Most of the time, Prince Charles behaves more as a bit of a bore on behalf of his good causes than as any sort of wannabe feudal tyrant. The idea that he is some latter-day George III or Kaiser Wilhelm, an over-mighty ruler wrestling with ministers for control of the wheel, with epochal consequences for his country, would be wide of the mark, at least on this evidence. But these papers reveal something that cannot just be dismissed, which emphatically justifies the long FOI exercise. That thing is the sheer scale of the prince’s lobbying efforts. Even if much of that is expended on the prince’s less controversial hobby horses, other parts push into more controversial areas. It adds up to a disturbing absence of proportion and self-awareness. It will do the prince little good.

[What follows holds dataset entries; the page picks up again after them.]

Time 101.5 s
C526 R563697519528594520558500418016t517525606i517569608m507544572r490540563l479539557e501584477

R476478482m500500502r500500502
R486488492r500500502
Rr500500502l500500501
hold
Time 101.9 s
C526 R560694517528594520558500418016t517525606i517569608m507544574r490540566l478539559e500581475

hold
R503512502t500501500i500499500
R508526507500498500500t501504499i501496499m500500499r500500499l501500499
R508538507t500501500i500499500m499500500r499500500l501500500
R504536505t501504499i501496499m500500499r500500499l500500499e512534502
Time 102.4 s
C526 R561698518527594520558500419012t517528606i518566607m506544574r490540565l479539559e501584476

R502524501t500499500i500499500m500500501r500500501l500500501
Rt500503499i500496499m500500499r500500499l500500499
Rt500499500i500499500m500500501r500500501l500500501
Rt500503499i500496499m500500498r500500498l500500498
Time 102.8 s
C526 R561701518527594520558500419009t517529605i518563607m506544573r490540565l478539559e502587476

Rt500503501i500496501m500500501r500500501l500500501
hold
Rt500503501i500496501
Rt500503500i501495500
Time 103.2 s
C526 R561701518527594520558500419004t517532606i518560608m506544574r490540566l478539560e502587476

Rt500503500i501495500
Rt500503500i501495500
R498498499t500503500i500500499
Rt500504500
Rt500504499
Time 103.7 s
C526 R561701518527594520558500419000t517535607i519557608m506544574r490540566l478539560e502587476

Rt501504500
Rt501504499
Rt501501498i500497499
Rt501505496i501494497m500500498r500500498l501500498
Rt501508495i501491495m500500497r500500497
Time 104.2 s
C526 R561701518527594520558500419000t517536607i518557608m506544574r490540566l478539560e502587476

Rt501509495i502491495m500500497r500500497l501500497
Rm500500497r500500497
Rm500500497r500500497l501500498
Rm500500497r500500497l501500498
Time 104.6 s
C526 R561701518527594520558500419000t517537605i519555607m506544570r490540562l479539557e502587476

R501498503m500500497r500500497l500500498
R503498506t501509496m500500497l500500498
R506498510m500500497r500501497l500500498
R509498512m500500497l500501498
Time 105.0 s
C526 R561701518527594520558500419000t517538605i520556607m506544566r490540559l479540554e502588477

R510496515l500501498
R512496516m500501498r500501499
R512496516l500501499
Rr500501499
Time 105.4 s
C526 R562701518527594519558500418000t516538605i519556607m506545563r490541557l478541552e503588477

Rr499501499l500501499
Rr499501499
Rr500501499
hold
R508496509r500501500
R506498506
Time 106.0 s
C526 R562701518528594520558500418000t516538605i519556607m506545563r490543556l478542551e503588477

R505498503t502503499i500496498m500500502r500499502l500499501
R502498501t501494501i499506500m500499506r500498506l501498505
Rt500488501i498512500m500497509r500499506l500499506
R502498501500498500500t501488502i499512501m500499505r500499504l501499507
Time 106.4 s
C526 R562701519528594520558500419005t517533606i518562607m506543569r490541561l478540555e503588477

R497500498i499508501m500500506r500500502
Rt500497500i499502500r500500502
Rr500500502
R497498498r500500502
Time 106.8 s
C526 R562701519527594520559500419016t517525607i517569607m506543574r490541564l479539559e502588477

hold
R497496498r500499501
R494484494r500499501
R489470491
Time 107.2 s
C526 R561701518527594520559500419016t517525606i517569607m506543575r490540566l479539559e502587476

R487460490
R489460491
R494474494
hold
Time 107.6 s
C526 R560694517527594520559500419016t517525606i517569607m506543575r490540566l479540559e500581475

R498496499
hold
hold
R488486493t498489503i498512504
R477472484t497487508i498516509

This is, presumably, why the attorney general fought so hard to stop publication. The importance of these papers is not whether they reveal the prince’s controversial (or not) views on the European Union directive on herbal medicines. The importance is what they say about his judgment and its constitutional implications. The Queen has used silence and blankness to secure the modern monarchy. The silence and the blankness matter, and the prince should have learned as much from a process of contact with ministers that is supposedly part of his training. He has not been a very good student. At one point in a letter to John Reid, the then health secretary, the prince warns that “without proper consideration, various chickens will come home to roost in your own department”. The same could be said of Prince Charles, and in his case there is rather more at stake.